メディアの倫理と競合が必要
インタビュアー 飯坂彰啓
飯坂 だけど、そんな高尚な人がメディアに、どれだけいますか。
運営者 それはあんまりいないんですけどね、だけど一歩一歩つくらなければならないんです。
とりあえずはね、メディアの倫理基準をつくらなければならないんですよ。それは取材に関する倫理基準もあるし、広告に関する基準もあるし、コンテンツの内容に関する倫理基準もあるんですけど、「これに反するものは作らない」というよりは、「われわれはこういうものを志向する」というのがいいと思うんです。
取材活動に関しては、公正なルールを決めるのは当然のことだと思います。そしてそれを何回か検討してバージョンアップしていくうちに、「自分たちが世の中に提供すべき価値は何なのか」という尺度を各社がつくっていく。そしてそれにあてはまるコンテンツを供給するということ、これが知識創造であり、これをやる組織が学習する組織なんです。
そしてこういう方法は何を表しているのかというと、やっぱり「神を否定する」ということなんですよ。最初に与件としての金科玉条があって、けど「それって何かおかしいんじゃない」っていう疑問を持つ人間がいて、いろいろと現状を分析しデータを集め、「ひょっとして、こっちのほうがいいのかもしれない」という仮説を立てて、実際にやってみるとうまくいくことがわかる、そこでその方法を組織全体に広げていく、そういうものをいくつか並行してやっていて、それが連携するとある価値観ができあがってくる。

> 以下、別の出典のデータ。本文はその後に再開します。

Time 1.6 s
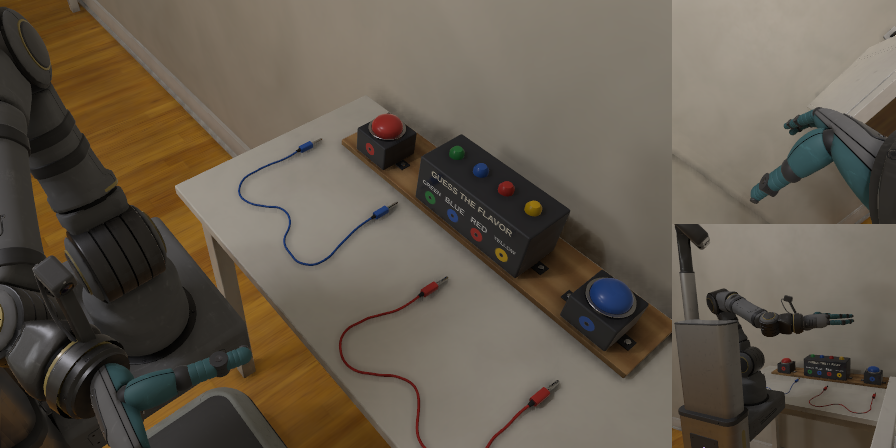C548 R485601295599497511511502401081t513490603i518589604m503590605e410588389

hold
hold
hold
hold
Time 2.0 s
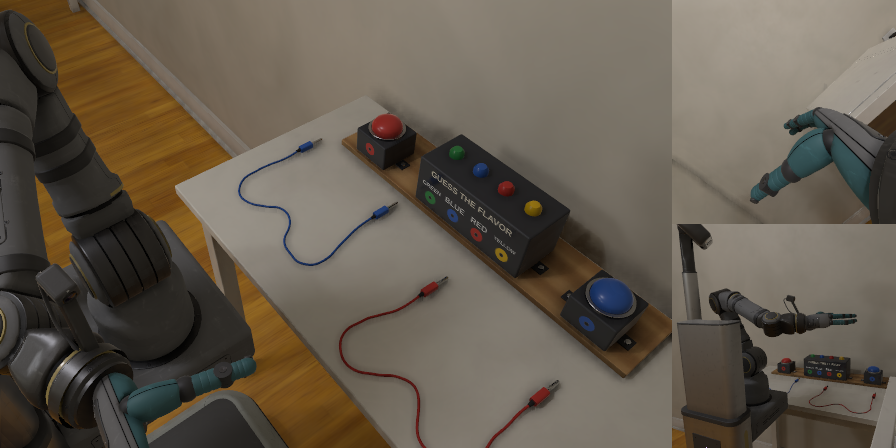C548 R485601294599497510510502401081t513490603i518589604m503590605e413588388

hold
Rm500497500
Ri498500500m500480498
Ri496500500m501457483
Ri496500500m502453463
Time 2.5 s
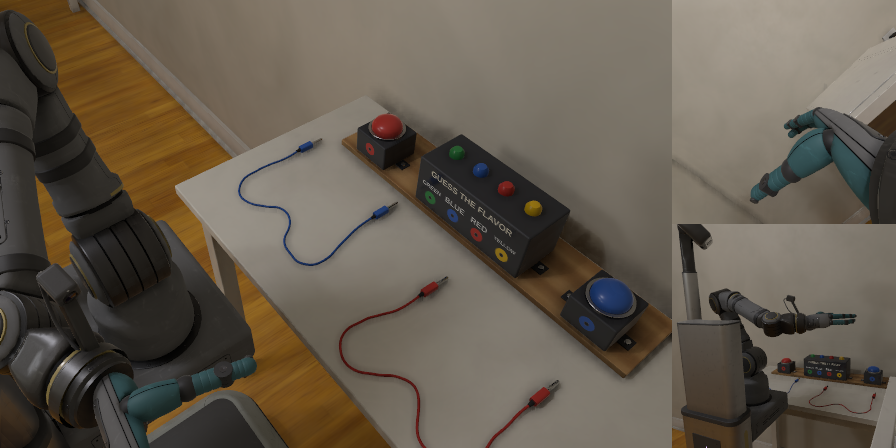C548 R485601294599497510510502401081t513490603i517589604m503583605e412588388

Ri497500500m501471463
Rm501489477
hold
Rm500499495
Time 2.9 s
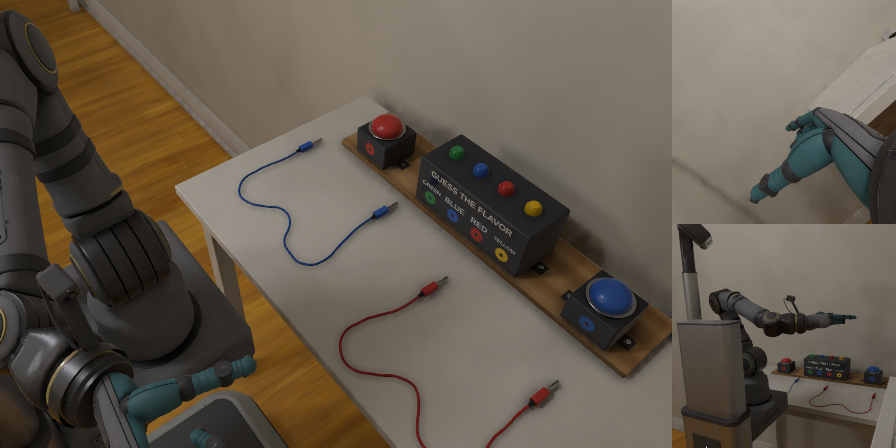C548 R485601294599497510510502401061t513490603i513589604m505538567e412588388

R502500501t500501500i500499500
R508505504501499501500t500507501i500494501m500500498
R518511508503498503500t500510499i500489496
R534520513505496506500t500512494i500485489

その価値観のペースになるのは、「自ら作った神を否定して自立して生きていかなければならない」ということなんだと思うんです。
そのような価値を、成り立ちが違う各組織がどんどん作っていって競争することで、競争力のある付加価値の高い商品やサービスや情報が社会に供給されることになのではないでしょうか。
まあ、絵的には美しいですけれど、現実からはかけ離れた話ですわな。
飯坂 アメリカでは、3大ネットワークはあるけれどシェアは低いですよね。ナショナルペーパーもない。だから都会はニューヨークやシカゴやロサンゼルスだけで、それ以外は健全な田舎があるわけです。
運営者 健全ですよ、日本の江戸時代の藩みたいなもんです。州政府は中央政府に対する反抗権すら憲法上認められているわけですから。反抗権は幕藩体制にはないか……。
飯坂 アメリカの世界的な大企業というのは、金融業を除いてはだいたい田舎に位置していますよ。
運営者 知識や文化を創り出す基盤が、一カ所に集中するのでなく分散して競合しているというのがいいですよね。独自の知恵が創り出されそうな感じが。